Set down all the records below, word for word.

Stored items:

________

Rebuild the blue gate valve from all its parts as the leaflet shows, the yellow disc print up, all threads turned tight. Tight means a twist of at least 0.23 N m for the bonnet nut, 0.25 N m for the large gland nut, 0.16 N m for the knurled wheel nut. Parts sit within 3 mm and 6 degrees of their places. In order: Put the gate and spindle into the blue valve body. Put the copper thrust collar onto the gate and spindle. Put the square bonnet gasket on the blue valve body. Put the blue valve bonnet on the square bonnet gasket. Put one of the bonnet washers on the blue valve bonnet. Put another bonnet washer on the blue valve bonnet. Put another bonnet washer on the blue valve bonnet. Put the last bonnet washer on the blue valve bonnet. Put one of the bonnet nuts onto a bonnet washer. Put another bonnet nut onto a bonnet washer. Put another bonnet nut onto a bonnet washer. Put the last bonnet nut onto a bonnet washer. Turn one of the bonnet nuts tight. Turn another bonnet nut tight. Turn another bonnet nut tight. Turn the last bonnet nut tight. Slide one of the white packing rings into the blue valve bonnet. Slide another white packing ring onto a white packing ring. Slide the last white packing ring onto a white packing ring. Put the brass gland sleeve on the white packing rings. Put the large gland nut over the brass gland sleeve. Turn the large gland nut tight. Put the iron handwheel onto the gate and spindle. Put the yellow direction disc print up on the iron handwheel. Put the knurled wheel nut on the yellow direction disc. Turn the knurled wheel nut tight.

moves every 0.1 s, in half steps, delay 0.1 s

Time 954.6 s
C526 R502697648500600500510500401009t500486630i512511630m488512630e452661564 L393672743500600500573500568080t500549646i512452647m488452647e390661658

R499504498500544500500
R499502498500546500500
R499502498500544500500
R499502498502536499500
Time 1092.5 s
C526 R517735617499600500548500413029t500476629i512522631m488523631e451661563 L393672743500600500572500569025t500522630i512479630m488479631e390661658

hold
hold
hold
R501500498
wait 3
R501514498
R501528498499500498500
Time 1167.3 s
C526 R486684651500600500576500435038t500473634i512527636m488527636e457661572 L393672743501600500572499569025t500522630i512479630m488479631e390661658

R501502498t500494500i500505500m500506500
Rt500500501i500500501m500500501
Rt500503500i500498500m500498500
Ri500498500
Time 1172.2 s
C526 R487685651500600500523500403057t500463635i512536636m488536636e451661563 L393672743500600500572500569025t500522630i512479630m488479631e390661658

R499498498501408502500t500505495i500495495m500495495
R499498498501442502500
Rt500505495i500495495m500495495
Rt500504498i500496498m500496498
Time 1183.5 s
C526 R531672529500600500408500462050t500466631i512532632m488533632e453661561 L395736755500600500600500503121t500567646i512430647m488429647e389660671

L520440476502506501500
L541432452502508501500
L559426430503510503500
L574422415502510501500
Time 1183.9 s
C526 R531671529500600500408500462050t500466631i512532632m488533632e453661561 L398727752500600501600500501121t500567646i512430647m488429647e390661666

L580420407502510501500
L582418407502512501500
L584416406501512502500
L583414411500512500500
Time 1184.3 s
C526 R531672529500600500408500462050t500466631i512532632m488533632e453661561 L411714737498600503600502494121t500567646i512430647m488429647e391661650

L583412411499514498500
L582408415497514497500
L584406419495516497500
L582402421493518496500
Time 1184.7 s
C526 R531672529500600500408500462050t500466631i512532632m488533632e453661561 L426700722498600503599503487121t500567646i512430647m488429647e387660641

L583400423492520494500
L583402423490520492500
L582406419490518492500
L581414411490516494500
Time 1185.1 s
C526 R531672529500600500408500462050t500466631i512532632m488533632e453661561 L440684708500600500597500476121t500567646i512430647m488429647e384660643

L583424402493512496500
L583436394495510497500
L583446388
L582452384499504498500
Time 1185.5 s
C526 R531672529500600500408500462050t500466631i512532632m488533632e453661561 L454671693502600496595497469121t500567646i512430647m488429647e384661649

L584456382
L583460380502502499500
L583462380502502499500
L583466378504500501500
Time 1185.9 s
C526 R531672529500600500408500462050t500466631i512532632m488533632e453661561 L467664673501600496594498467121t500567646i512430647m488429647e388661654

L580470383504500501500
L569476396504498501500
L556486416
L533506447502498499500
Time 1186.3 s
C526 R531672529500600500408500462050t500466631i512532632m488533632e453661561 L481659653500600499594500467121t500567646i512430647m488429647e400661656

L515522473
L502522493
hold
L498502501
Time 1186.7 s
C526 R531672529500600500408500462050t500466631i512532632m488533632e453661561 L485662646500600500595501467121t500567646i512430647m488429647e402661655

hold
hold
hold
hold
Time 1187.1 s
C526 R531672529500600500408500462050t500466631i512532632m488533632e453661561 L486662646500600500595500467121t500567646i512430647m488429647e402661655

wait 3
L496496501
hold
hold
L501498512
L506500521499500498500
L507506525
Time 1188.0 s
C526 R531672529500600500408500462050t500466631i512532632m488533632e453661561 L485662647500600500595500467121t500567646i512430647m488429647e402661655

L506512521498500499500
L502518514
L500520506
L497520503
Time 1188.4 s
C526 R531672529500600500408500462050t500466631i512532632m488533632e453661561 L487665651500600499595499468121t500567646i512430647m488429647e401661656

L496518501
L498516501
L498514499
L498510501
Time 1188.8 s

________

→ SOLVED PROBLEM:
Rebuild the blue gate valve from all its parts as the leaflet shows, the yellow disc print up, all threads turned tight. Tight means a twist of at least 0.23 N m for the bonnet nut, 0.25 N m for the large gland nut, 0.16 N m for the knurled wheel nut. Parts sit within 3 mm and 6 degrees of their places. In order: Put the gate and spindle into the blue valve body. Put the copper thrust collar onto the gate and spindle. Put the square bonnet gasket on the blue valve body. Put the blue valve bonnet on the square bonnet gasket. Put one of the bonnet washers on the blue valve bonnet. Put another bonnet washer on the blue valve bonnet. Put another bonnet washer on the blue valve bonnet. Put the last bonnet washer on the blue valve bonnet. Put one of the bonnet nuts onto a bonnet washer. Put another bonnet nut onto a bonnet washer. Put another bonnet nut onto a bonnet washer. Put the last bonnet nut onto a bonnet washer. Turn one of the bonnet nuts tight. Turn another bonnet nut tight. Turn another bonnet nut tight. Turn the last bonnet nut tight. Slide one of the white packing rings into the blue valve bonnet. Slide another white packing ring onto a white packing ring. Slide the last white packing ring onto a white packing ring. Put the brass gland sleeve on the white packing rings. Put the large gland nut over the brass gland sleeve. Turn the large gland nut tight. Put the iron handwheel onto the gate and spindle. Put the yellow direction disc print up on the iron handwheel. Put the knurled wheel nut on the yellow direction disc. Turn the knurled wheel nut tight.

moves every 0.1 s, in half steps, delay 0.1 s

Time 954.6 s
C526 R502697648500600500510500401009t500486630i512511630m488512630e452661564 L393672743500600500573500568080t500549646i512452647m488452647e390661658

R499504498500544500500
R499502498500546500500
R499502498500544500500
R499502498502536499500
Time 1092.5 s
C526 R517735617499600500548500413029t500476629i512522631m488523631e451661563 L393672743500600500572500569025t500522630i512479630m488479631e390661658

hold
hold
hold
R501500498
wait 3
R501514498
R501528498499500498500
Time 1167.3 s
C526 R486684651500600500576500435038t500473634i512527636m488527636e457661572 L393672743501600500572499569025t500522630i512479630m488479631e390661658

R501502498t500494500i500505500m500506500
Rt500500501i500500501m500500501
Rt500503500i500498500m500498500
Ri500498500
Time 1172.2 s
C526 R487685651500600500523500403057t500463635i512536636m488536636e451661563 L393672743500600500572500569025t500522630i512479630m488479631e390661658

R499498498501408502500t500505495i500495495m500495495
R499498498501442502500
Rt500505495i500495495m500495495
Rt500504498i500496498m500496498
Time 1183.5 s
C526 R531672529500600500408500462050t500466631i512532632m488533632e453661561 L395736755500600500600500503121t500567646i512430647m488429647e389660671

L520440476502506501500
L541432452502508501500
L559426430503510503500
L574422415502510501500
Time 1183.9 s
C526 R531671529500600500408500462050t500466631i512532632m488533632e453661561 L398727752500600501600500501121t500567646i512430647m488429647e390661666

L580420407502510501500
L582418407502512501500
L584416406501512502500
L583414411500512500500
Time 1184.3 s
C526 R531672529500600500408500462050t500466631i512532632m488533632e453661561 L411714737498600503600502494121t500567646i512430647m488429647e391661650

L583412411499514498500
L582408415497514497500
L584406419495516497500
L582402421493518496500
Time 1184.7 s
C526 R531672529500600500408500462050t500466631i512532632m488533632e453661561 L426700722498600503599503487121t500567646i512430647m488429647e387660641

L583400423492520494500
L583402423490520492500
L582406419490518492500
L581414411490516494500
Time 1185.1 s
C526 R531672529500600500408500462050t500466631i512532632m488533632e453661561 L440684708500600500597500476121t500567646i512430647m488429647e384660643

L583424402493512496500
L583436394495510497500
L583446388
L582452384499504498500
Time 1185.5 s
C526 R531672529500600500408500462050t500466631i512532632m488533632e453661561 L454671693502600496595497469121t500567646i512430647m488429647e384661649

L584456382
L583460380502502499500
L583462380502502499500
L583466378504500501500
Time 1185.9 s
C526 R531672529500600500408500462050t500466631i512532632m488533632e453661561 L467664673501600496594498467121t500567646i512430647m488429647e388661654

L580470383504500501500
L569476396504498501500
L556486416
L533506447502498499500
Time 1186.3 s
C526 R531672529500600500408500462050t500466631i512532632m488533632e453661561 L481659653500600499594500467121t500567646i512430647m488429647e400661656

L515522473
L502522493
hold
L498502501
Time 1186.7 s
C526 R531672529500600500408500462050t500466631i512532632m488533632e453661561 L485662646500600500595501467121t500567646i512430647m488429647e402661655

hold
hold
hold
hold
Time 1187.1 s
C526 R531672529500600500408500462050t500466631i512532632m488533632e453661561 L486662646500600500595500467121t500567646i512430647m488429647e402661655

wait 3
L496496501
hold
hold
L501498512
L506500521499500498500
L507506525
Time 1188.0 s
C526 R531672529500600500408500462050t500466631i512532632m488533632e453661561 L485662647500600500595500467121t500567646i512430647m488429647e402661655

L506512521498500499500
L502518514
L500520506
L497520503
Time 1188.4 s
C526 R531672529500600500408500462050t500466631i512532632m488533632e453661561 L487665651500600499595499468121t500567646i512430647m488429647e401661656

L496518501
L498516501
L498514499
L498510501
Time 1188.8 s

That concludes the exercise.